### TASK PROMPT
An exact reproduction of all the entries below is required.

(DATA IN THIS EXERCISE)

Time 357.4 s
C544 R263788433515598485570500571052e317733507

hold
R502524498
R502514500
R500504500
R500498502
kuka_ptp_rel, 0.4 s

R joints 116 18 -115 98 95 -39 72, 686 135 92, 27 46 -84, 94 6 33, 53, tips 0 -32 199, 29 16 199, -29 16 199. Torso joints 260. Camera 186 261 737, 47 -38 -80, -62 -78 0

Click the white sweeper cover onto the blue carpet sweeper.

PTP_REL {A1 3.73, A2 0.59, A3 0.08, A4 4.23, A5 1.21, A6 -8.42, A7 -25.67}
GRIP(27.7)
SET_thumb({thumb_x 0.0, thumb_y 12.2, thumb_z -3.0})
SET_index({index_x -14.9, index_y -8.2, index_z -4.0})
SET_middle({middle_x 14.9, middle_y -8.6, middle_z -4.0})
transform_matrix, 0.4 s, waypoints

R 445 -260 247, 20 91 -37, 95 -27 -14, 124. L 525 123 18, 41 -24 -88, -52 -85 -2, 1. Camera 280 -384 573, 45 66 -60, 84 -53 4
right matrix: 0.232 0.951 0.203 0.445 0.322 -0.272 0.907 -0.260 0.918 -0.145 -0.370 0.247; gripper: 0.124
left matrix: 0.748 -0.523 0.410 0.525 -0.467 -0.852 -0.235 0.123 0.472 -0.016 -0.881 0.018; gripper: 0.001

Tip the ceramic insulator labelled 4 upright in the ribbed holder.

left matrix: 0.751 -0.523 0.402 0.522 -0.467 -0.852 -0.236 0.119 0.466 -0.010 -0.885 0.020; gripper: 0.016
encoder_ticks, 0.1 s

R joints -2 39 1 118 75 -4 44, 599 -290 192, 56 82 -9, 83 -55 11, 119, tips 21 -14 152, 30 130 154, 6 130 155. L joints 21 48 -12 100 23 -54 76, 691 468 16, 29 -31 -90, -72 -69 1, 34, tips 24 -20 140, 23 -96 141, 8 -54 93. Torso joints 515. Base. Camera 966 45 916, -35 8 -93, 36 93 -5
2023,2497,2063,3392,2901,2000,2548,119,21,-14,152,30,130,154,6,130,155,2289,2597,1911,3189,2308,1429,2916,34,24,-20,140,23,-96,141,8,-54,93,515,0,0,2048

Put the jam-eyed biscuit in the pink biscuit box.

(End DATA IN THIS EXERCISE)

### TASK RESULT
Time 357.4 s
C544 R263788433515598485570500571052e317733507

hold
R502524498
R502514500
R500504500
R500498502
kuka_ptp_rel, 0.4 s

R joints 116 18 -115 98 95 -39 72, 686 135 92, 27 46 -84, 94 6 33, 53, tips 0 -32 199, 29 16 199, -29 16 199. Torso joints 260. Camera 186 261 737, 47 -38 -80, -62 -78 0

Click the white sweeper cover onto the blue carpet sweeper.

PTP_REL {A1 3.73, A2 0.59, A3 0.08, A4 4.23, A5 1.21, A6 -8.42, A7 -25.67}
GRIP(27.7)
SET_thumb({thumb_x 0.0, thumb_y 12.2, thumb_z -3.0})
SET_index({index_x -14.9, index_y -8.2, index_z -4.0})
SET_middle({middle_x 14.9, middle_y -8.6, middle_z -4.0})
transform_matrix, 0.4 s, waypoints

R 445 -260 247, 20 91 -37, 95 -27 -14, 124. L 525 123 18, 41 -24 -88, -52 -85 -2, 1. Camera 280 -384 573, 45 66 -60, 84 -53 4
right matrix: 0.232 0.951 0.203 0.445 0.322 -0.272 0.907 -0.260 0.918 -0.145 -0.370 0.247; gripper: 0.124
left matrix: 0.748 -0.523 0.410 0.525 -0.467 -0.852 -0.235 0.123 0.472 -0.016 -0.881 0.018; gripper: 0.001

Tip the ceramic insulator labelled 4 upright in the ribbed holder.

left matrix: 0.751 -0.523 0.402 0.522 -0.467 -0.852 -0.236 0.119 0.466 -0.010 -0.885 0.020; gripper: 0.016
encoder_ticks, 0.1 s

R joints -2 39 1 118 75 -4 44, 599 -290 192, 56 82 -9, 83 -55 11, 119, tips 21 -14 152, 30 130 154, 6 130 155. L joints 21 48 -12 100 23 -54 76, 691 468 16, 29 -31 -90, -72 -69 1, 34, tips 24 -20 140, 23 -96 141, 8 -54 93. Torso joints 515. Base. Camera 966 45 916, -35 8 -93, 36 93 -5
2023,2497,2063,3392,2901,2000,2548,119,21,-14,152,30,130,154,6,130,155,2289,2597,1911,3189,2308,1429,2916,34,24,-20,140,23,-96,141,8,-54,93,515,0,0,2048

Put the jam-eyed biscuit in the pink biscuit box.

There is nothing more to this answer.